Restorasyon halka açık
Konuşmasında ’yüklenici firmanın özenli çalışmadığı ve kitabeleri sökerken zarar verdiği’ şeklinde çıkan iddiaların gerçeği yansıtmadığını söyleyen Tosun, ”Restorasyon bölümünde de bina içerisinde yaptığımız kazılarda 5 metreye yakın duvar tiplerinde kazılar gerçekleştiriyoruz. Bu kazılarda da binanın statik hesapları ve güçlendirilmelerini hangi dönemde nasıl kullanıldığını, deniz seviyesinden ne kadar dolgu alanı oluşturulduğunu, iş şeklinin nasıl olduğunu bu konularla ilgili de bilimsel çalışmalar devam etmektedir. Projemiz Kültür ve Turizm Bakanlığımızın denetiminde hem anıtlar kurulu hem Avrupa Birliği delegasyonu, Avrupa Birliği İşleri Başkanlığı, Bakanlığımız Kültür Ofisi, İl Müdürlüğümüz ile koordineli bir şekilde çalışıyoruz. Her ay da pandemi sebebiyle telekonferans sistemiyle yapılan iş ve işlemler hakkında ve müdahalede bulunmuyoruz ve yapılan iş ve işlemlerin tamamı kontrol dahilinde yapılıyor. Müteahhit hiçbir taşı firmasının izni olmadan sökemez, hiçbir iş ve işlem yapamaz. Piyasadaki konuşmalar hepsi farazidir.
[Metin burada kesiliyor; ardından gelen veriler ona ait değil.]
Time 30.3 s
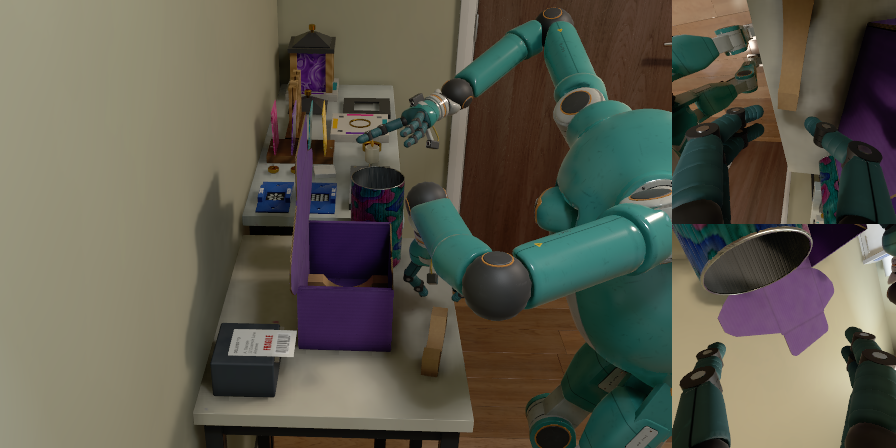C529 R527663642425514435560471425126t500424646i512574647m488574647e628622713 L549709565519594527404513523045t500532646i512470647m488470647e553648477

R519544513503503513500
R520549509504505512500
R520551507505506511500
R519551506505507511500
Çalışmalarımızı tamamen projeyi halka açık toplantılarla oluşturduk. 30’a yakın Sinop’ta muhtarlarından sivil toplum kuruluşlarının da katıldığı toplantılar gerçekleştirdik. Sinop’ta hiç kimse diyemez ki bu projeden benim haberim yoktur. İstanbul’daki Sinoplularla, Kanada’da büyük toplantı gerçekleştirdik. Bu toplantımızda Paris Belediyesi, Lizbon Belediyesi, İtalya Belediyesi yine büyükelçilikler yani Avrupa Birliği bu projeyi çok yakından takip ediyor. Neden ediyor? Bu proje bir model projedir. Bu proje ilk defa Sinop’ta Türkiye’de uygulanıyor. Eğer biz burada başarılı olursak, bu projenin diğer modelleri de diğer illerde de uygulanacaktır. Diğer illerin Van’ın, Gaziantep’in müracaatları da bizim projeye eşdeğer. Sinop projesinin model olarak bitmesinden sonra talepler değerlendirilecektir. Dolayısıyla biz hem Türkiye hem de Avrupa Birliği’ne bu proje ile beraber bir model projede oluşturmaya çalışıyoruz. Bundan sonra yapacağımız toplantılarda halkı da çağıracağız. Gayet şeffaf bir şekilde çalışıyoruz. Çünkü sadece Sinoplular değil bütün Türkiye’ye açığız. Çünkü cezaevini halka kapatmadık. Herkes Türkiye’nin her yerinde insanlar geliyor, geziyor bizzat restorasyon çalışmalarını görüyor" diye konuştu.